Старый Клява тревожно наблюдал за сыном. «Что опять на него нашло? Все было уладилось, и вдруг на тебе, ни с того ни с сего уезжает! Разве только из-за Роберта опять? Скажу мальчишке, чтобы уезжал обратно, если уж они никак не поладят…»
После собрания Оскар ушел далеко за поселок, поднялся на вершину Большой дюны и присел на песок.
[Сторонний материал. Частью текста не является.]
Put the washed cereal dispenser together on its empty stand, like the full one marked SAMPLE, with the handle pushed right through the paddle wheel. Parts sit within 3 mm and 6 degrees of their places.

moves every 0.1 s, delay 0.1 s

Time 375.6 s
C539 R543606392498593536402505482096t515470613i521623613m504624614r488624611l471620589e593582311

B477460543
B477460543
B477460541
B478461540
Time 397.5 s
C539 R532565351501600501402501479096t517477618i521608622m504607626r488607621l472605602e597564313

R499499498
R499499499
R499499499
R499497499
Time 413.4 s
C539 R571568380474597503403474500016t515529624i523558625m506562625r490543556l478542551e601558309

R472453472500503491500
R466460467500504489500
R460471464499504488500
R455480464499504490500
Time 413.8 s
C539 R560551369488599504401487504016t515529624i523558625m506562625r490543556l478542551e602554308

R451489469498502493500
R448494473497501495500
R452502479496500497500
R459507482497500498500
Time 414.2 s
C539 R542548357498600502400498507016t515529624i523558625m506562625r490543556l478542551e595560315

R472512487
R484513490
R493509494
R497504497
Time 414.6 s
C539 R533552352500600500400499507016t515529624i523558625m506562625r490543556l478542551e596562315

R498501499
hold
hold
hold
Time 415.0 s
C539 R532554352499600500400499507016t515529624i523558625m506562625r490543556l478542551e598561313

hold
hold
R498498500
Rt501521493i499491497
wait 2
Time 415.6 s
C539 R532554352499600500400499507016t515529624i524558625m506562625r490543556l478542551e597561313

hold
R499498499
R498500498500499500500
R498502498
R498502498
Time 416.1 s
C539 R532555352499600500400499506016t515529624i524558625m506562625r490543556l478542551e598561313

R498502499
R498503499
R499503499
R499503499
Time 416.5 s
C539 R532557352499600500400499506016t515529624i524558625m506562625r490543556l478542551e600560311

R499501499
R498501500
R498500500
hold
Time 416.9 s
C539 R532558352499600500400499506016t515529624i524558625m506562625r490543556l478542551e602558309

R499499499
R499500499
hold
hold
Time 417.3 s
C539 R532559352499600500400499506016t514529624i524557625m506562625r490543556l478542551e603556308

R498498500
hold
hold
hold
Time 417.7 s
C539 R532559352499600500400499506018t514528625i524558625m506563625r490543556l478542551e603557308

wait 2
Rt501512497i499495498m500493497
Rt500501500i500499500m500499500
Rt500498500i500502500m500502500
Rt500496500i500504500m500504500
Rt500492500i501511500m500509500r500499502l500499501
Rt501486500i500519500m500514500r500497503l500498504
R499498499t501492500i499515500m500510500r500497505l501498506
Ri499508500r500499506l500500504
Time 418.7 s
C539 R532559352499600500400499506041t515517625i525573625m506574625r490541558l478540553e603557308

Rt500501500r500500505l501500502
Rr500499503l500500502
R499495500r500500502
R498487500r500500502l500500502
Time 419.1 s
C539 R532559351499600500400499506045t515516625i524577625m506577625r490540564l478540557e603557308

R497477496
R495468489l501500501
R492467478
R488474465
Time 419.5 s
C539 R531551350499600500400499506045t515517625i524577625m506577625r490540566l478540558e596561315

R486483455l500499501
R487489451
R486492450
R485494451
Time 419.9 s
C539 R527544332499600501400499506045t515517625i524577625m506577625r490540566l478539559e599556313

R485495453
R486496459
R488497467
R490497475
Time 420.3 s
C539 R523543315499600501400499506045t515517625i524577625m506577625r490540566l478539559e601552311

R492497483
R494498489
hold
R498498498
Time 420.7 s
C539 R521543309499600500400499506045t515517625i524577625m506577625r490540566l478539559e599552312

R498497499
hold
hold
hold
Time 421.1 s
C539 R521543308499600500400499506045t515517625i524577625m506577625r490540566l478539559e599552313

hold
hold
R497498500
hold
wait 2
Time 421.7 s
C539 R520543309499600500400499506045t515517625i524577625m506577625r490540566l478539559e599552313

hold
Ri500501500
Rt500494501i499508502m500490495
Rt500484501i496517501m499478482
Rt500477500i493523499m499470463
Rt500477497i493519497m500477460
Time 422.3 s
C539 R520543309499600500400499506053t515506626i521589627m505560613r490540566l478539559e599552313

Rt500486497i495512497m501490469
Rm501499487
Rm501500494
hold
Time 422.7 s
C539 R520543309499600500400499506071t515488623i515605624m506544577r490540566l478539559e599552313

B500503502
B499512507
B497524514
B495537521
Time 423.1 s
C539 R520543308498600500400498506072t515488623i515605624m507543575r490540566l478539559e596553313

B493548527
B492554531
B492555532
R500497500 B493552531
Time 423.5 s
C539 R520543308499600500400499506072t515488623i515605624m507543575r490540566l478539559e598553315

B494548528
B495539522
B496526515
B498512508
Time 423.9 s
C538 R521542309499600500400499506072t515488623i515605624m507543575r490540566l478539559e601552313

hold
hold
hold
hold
Долго созерцал он широкую, открывающуюся до самого горизонта перспективу. Это был прекрасный и пустынный край. Голые песчаные холмы, причудливо скривленные сосенки, полузанесенные песком лодки, развешенные сети, старые, покосившиеся строения рыбацких поселков и бесконечная, необозримая водная гладь, на которой кое-где белели надутые ветром паруса. Его внутреннему взору представлялась картина будущего: все здесь цветет, окрепла новая жизнь, рождению которой он дал первый толчок, в поселках дымят трубы рыбообрабатывающих заводов, в бухте стоит множество моторок, на месте убогих лачуг выросли красивые и удобные дома. Со временем рыбаки пророют через дюны канал и соединят обмелевшую бухту с морем — тогда у них будет лучшая рыбачья гавань на всем побережье. И много чего еще здесь появится… Только его самого не будет… Он уедет далеко-далеко, бродяжничать по свету, одинокий и никому не нужный. При этой мысли Оскар почувствовал в сердце страшную горечь. И все же это должно свершиться. Этого требует его человеческое достоинство.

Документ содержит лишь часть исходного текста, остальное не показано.